Here's an overview of my setup and maintenance routine:

  • Water Parameters: Nitrates at 27 ppm, Phosphates at 0.6.
  • Filtration System: Includes a Red Sea Skimmer 600, a large amount of chaeto with a 35W light, and a reef mat 500.
  • Feeding Schedule: Daily feeding of one frozen cube (consumed in under 2 minutes) and a 4x4 inch sheet of nori twice a week. My pufferfish is fed 4-5 krill superba pieces daily and sometimes half a jumbo shrimp.
  • Maintenance Practices: I conduct 30% water changes monthly. I've upgraded from filter socks to a reef matt, which has significantly improved waste collection. I'm also dosing 14ml/day of Reef Zlements Z-Carbo Plus.
Despite these measures, my phosphate levels remain stubbornly above 0.2. I've been using GFO in the reef mat's basket, but it hasn't effectively lowered the phosphate levels. On a positive note, my nitrates have decreased from a high of 80-85 ppm to a more manageable 25-30 ppm over the last three months.

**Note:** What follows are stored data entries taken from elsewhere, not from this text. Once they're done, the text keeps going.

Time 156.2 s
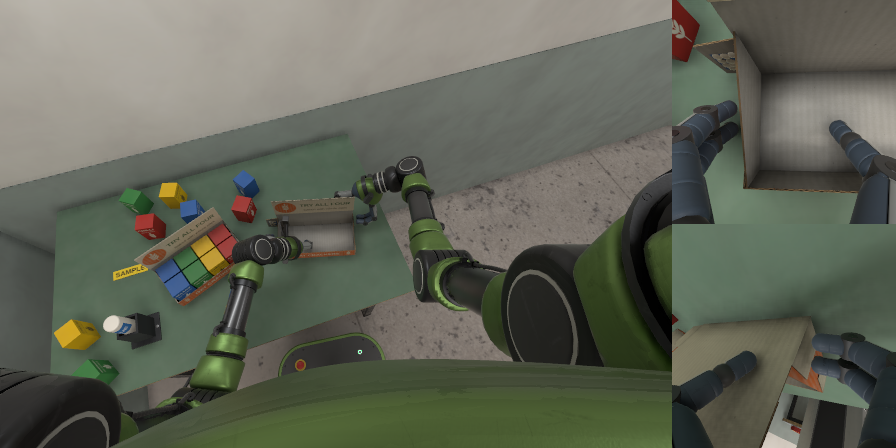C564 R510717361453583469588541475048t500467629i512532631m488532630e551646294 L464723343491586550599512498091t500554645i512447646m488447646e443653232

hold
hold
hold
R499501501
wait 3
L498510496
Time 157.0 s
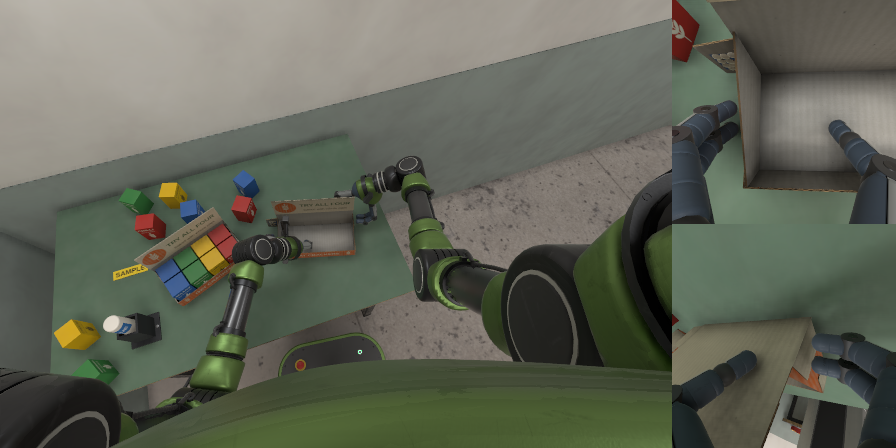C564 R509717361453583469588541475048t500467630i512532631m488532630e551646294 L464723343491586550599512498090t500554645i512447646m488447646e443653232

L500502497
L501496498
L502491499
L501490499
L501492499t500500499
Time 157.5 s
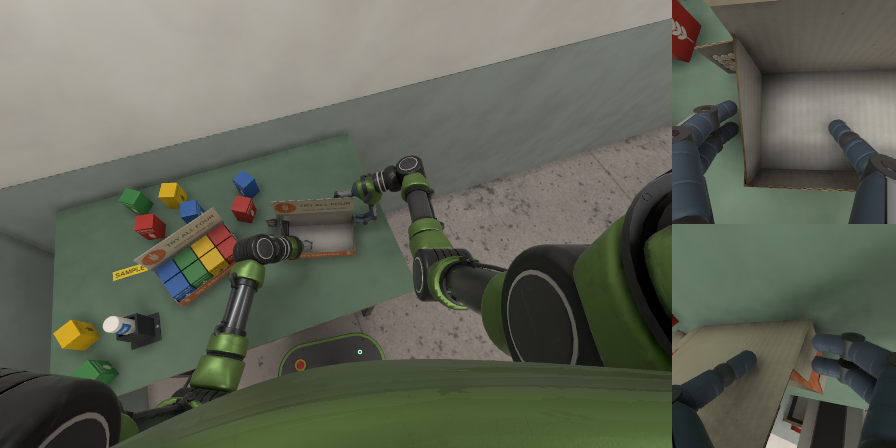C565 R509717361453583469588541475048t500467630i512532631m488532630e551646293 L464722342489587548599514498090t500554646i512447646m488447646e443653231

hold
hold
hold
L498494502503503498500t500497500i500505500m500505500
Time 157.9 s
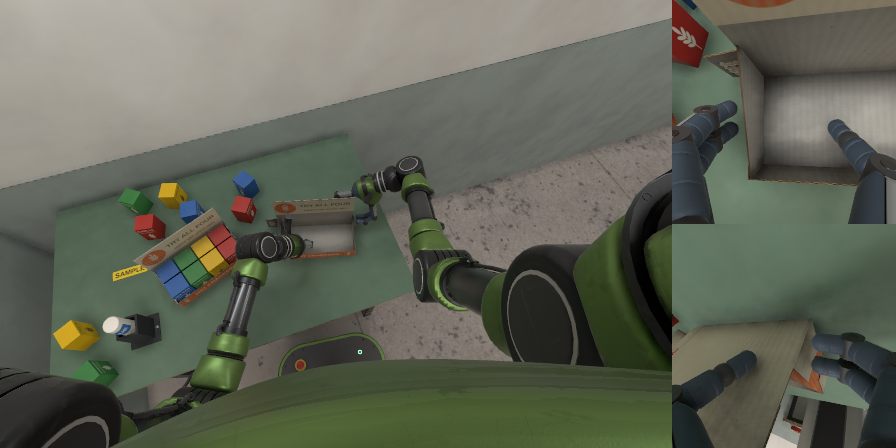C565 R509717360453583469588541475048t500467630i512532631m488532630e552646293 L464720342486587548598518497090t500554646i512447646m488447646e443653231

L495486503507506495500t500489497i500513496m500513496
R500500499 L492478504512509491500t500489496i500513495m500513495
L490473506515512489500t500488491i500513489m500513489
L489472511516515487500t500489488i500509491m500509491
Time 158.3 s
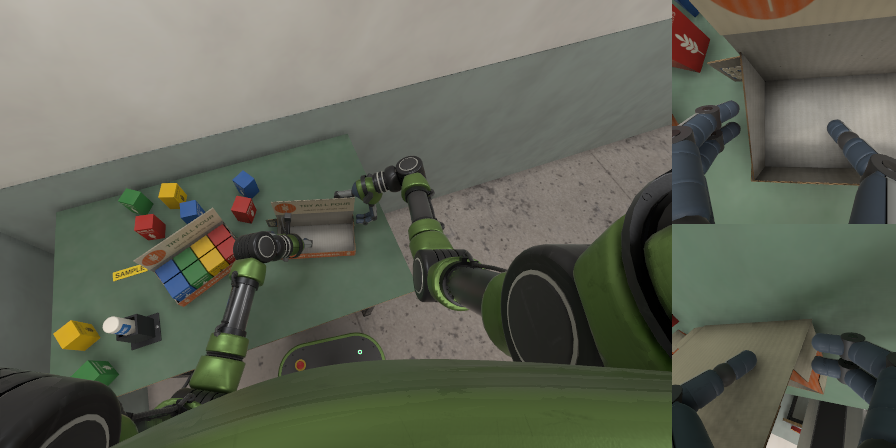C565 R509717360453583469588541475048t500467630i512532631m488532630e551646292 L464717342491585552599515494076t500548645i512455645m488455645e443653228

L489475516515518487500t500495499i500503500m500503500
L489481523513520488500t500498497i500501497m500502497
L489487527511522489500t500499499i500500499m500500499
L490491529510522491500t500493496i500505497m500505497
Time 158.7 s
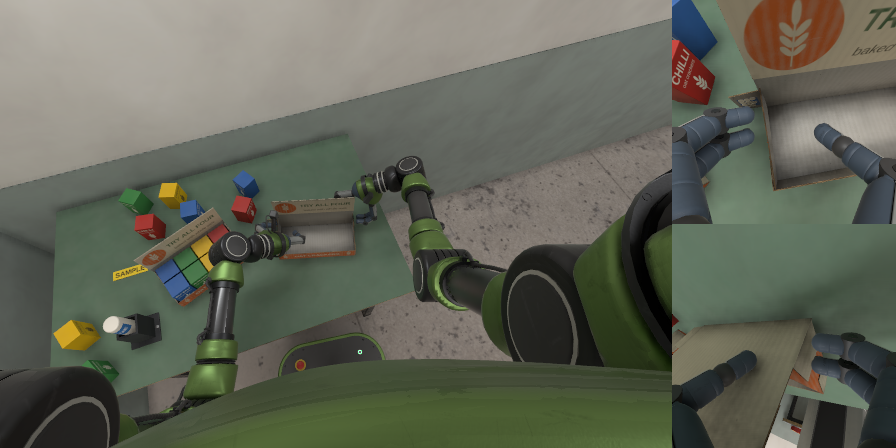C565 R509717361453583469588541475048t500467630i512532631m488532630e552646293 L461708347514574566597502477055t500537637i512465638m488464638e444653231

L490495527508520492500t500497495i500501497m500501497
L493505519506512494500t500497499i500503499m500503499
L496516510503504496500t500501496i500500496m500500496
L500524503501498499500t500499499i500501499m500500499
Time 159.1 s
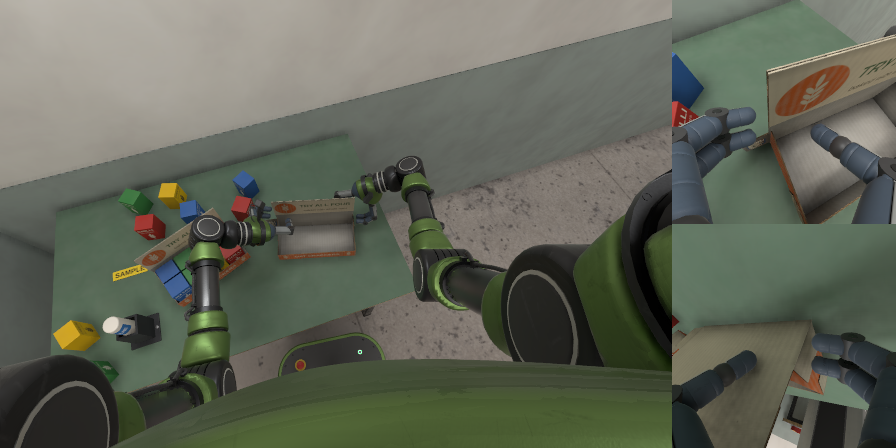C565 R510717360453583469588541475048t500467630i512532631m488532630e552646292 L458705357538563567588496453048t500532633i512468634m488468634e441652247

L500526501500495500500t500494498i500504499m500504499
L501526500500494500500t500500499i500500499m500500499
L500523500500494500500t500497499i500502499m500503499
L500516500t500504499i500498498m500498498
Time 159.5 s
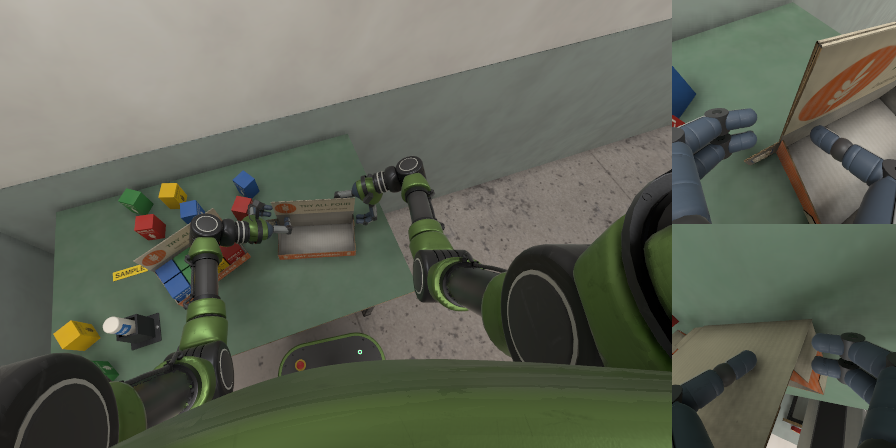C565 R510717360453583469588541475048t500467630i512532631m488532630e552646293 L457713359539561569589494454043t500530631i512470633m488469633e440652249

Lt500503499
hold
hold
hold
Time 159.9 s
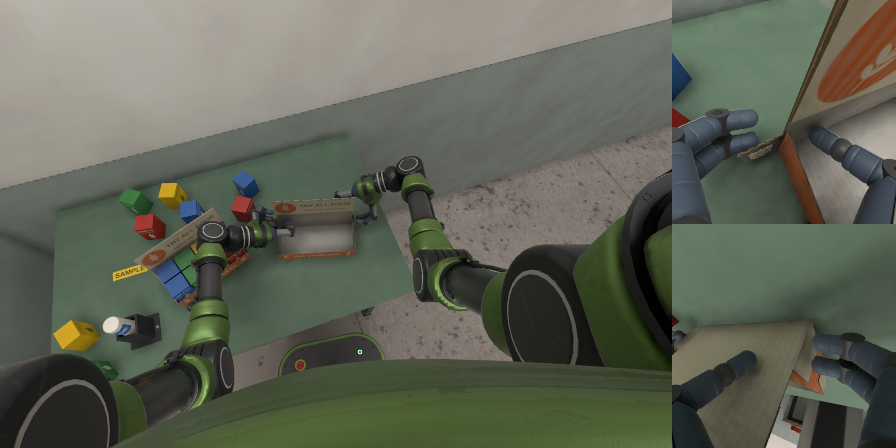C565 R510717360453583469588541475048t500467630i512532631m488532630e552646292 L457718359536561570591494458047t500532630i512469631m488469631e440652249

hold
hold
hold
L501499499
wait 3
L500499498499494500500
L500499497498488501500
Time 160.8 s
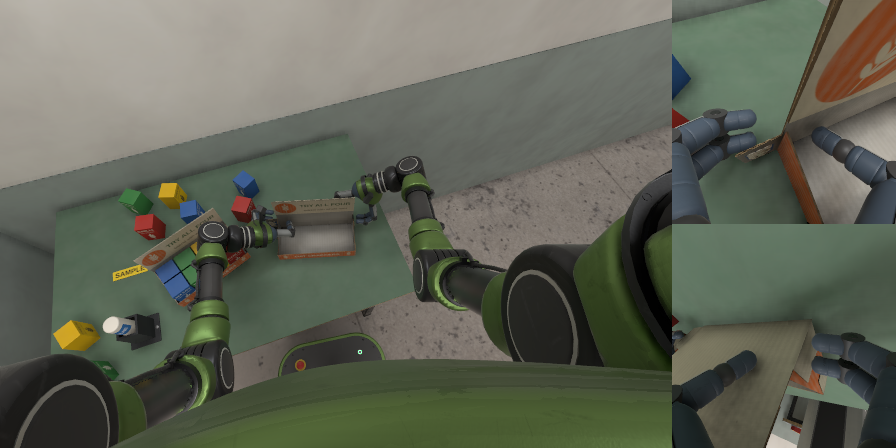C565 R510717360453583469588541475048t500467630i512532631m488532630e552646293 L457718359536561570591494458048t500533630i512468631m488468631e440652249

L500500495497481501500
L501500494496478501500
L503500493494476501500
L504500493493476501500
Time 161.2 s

Additionally, I'm battling a large amount of green hair algae and brownish growths in the sand, which I suspect might be diatoms or dinoflagellates.

The corals are open and show good coloration, but their growth seems stunted, likely due to the high phosphate levels.

I'm considering whether implementing a GFO reactor would be more effective than my current method. Has anyone had experience with this approach in similar situations? Could this be the solution to lowering my phosphate levels and addressing the algae issues? last picture ( the full tank pic) is when my phos was at 0.8 and tank was at 80-85 nitrate

I'm open to any suggestions or recommendations from the community. Your insights and experiences would be invaluable in helping me improve the health and balance of my reef tank.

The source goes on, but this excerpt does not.